Opinião

Jorge Jesus e o “derby” eterno

José Manuel Freitas

José Manuel Freitas

Comentador SIC Notícias

Às terças e sextas o futebol marca presença maioritária no Match Point, mas o Desporto em geral terá sempre aqui o seu espaço. Na escrita de José Manuel Freitas.

Um dos personagens mais mediáticos do espaço português tem sido capa de jornal, tem aberto noticiários televisivos, tem sido uma das principais notícias nos mais variados programas desportivos, na TV e na Rádio, e os motivos, infelizmente para ele, não se devem ao desempenho da sua profissão de treinador, mas sim a um problema de saúde. E mesmo quem não simpatiza com ele, espera seja passageiro – particularmente desejo que se recupere rapidamente, assim como todos aqueles que se encontram enfermos com o maldito vírus -, porque o futebol com ele de baixa… não é a mesma coisa. Sim, é a Jorge Jesus que me refiro que, quase continuadamente, faz parte do nosso quotidiano e vai estar alguns dias fora da nossa ótica. Até aqui o foco tinha a ver com os resultados que tanto prometera para o Benfica desta época e que tardam a suceder, agora por que está a braços com um problema respiratório… resultante da Covid.

Mas é imperativo que Jorge Jesus seja tema obrigatório desta crónica porque o Benfica vai segunda-feira a Alvalade a seis pontos de distância do líder Sporting, seu anterior clube em Portugal, e mesmo sem ele no banco a liderar, este é um dos mais importantes jogos da sua já longa carreira.

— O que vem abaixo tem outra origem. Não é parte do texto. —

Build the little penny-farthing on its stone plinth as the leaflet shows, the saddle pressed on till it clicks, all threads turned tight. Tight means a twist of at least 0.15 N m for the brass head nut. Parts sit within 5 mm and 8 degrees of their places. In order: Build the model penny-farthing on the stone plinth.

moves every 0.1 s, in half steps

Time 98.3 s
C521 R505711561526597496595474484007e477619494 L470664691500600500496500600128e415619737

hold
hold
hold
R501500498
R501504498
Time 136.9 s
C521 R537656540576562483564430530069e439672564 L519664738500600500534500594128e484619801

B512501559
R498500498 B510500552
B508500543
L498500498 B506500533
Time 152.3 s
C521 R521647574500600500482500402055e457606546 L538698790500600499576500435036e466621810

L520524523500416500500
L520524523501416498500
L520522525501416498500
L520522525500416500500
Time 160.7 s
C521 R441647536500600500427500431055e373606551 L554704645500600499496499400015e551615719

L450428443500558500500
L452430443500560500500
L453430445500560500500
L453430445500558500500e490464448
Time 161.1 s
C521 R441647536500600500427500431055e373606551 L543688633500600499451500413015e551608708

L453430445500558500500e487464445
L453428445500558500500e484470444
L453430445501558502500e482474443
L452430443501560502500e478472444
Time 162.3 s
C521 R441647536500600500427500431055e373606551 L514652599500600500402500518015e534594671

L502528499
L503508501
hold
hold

Vou ser pragmático: se os encarnados perderem na casa do leão, poucas esperanças lhes restam de poder chegar ao tão desejado título, porque, ao mesmo tempo, o FC Porto também se distancia. E mesmo que aconteça um empate, que deve ser o desfecho que os dragões mais desejam, as contas ficarão difíceis... pois recuperar a diferença pontual para dois é complicado.

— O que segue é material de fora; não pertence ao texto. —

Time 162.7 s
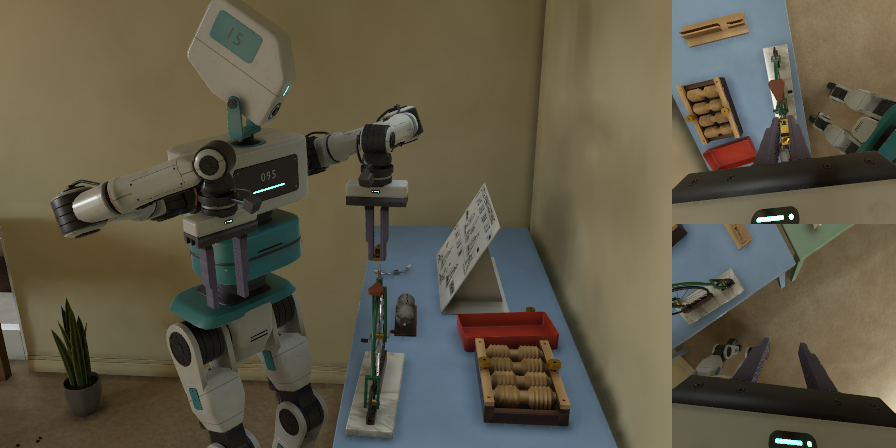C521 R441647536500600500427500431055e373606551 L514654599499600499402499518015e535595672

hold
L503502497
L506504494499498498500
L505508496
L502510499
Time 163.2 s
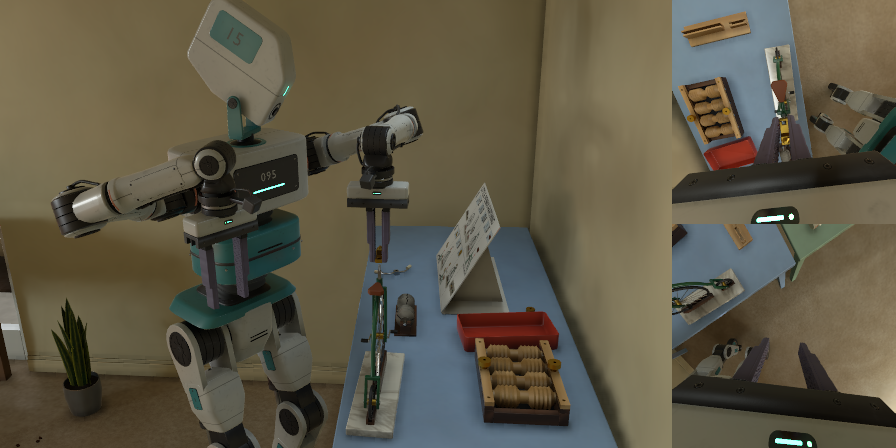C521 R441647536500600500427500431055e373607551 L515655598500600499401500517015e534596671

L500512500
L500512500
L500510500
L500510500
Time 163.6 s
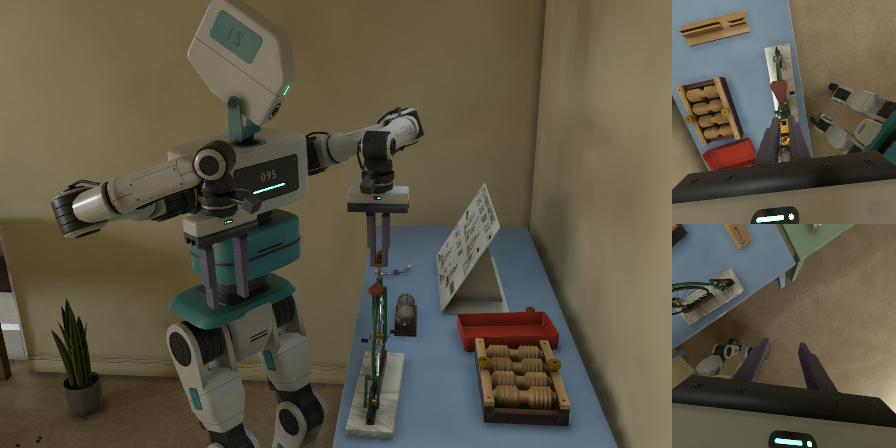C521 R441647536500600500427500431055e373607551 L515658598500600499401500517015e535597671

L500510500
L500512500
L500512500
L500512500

Ou seja: só mesmo a vitória relançará a equipa da Luz na competição, deixará a frente da Liga muitíssimo complicada, mas é necessário saber se este fantástico Sporting de Rúben Amorim está para aí virado. De certeza que não está, futebolisticamente tem sido a equipa mais forte da competição (a única que ainda não perdeu), mesmo quando joga ao nível, por exemplo, do que fez no Bessa, não se deixa abater com facilidade e, assim, se isto fosse fácil… diria que os leões são favoritos. Só que estamos em presença do “derby”, o eterno e mais apetecível jogo em Portugal (com todo o respeito por aquilo que tem feito o FC Porto…), e nem sempre o que parece é.

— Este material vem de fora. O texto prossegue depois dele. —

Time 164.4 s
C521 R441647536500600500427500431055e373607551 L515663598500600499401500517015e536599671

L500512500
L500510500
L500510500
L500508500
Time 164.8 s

Mesmo não estando de regresso ao estádio onde passou três épocas, Jorge Jesus será o único mentor daquilo que o Benfica quererá do jogo. Nem podia ser de outra maneira. JJ que no seu currículo soma enquanto treinador dos dois rivais da noite de segunda-feira 23 derbies: 15 pelos encarnados, 8 pelos leões. E os números globais são excelentes: 13 vitórias, 7 empates e 3 desaires, com 36-16 em golos. E pelo Benfica… apenas perdeu uma vez. Portanto, o leão tem de estar vivo e esperto se não quer ser surpreendido. Até porque “mister” JJ gosta de jogos assim e mesmo não estando presente… a tática será dele. Como se provou recentemente no Dragão

FALTAM DOIS NA TAÇA DE PORTUGAL

Os outros dois candidatos a conquistar a Taça de Portugal da presente temporada serão encontrados esta noite e resultam dos desafios Sp. Braga-Santa Clara e Gil Vicente-FC Porto – minhotos e dragões são favoritos, mas esta competição é especial porque pode surgir sempre uma surpresa de última hora. Semifinalistas que serão adversários na ronda seguinte, a jogar em dois jogos – os jogos das meias-finais terão lugar a 10 de fevereiro e 3 de março -, uma vez que os outros dois candidatos, que também se encontrarão em dois confrontos, já estavam encontrados: o sensacional Estoril, que eliminou, no Funchal, o Marítimo, que havia eliminado o Sporting, e o Benfica que se superiorizou ao Belenenses SAD, com Rafa e Cervi em grande destaque.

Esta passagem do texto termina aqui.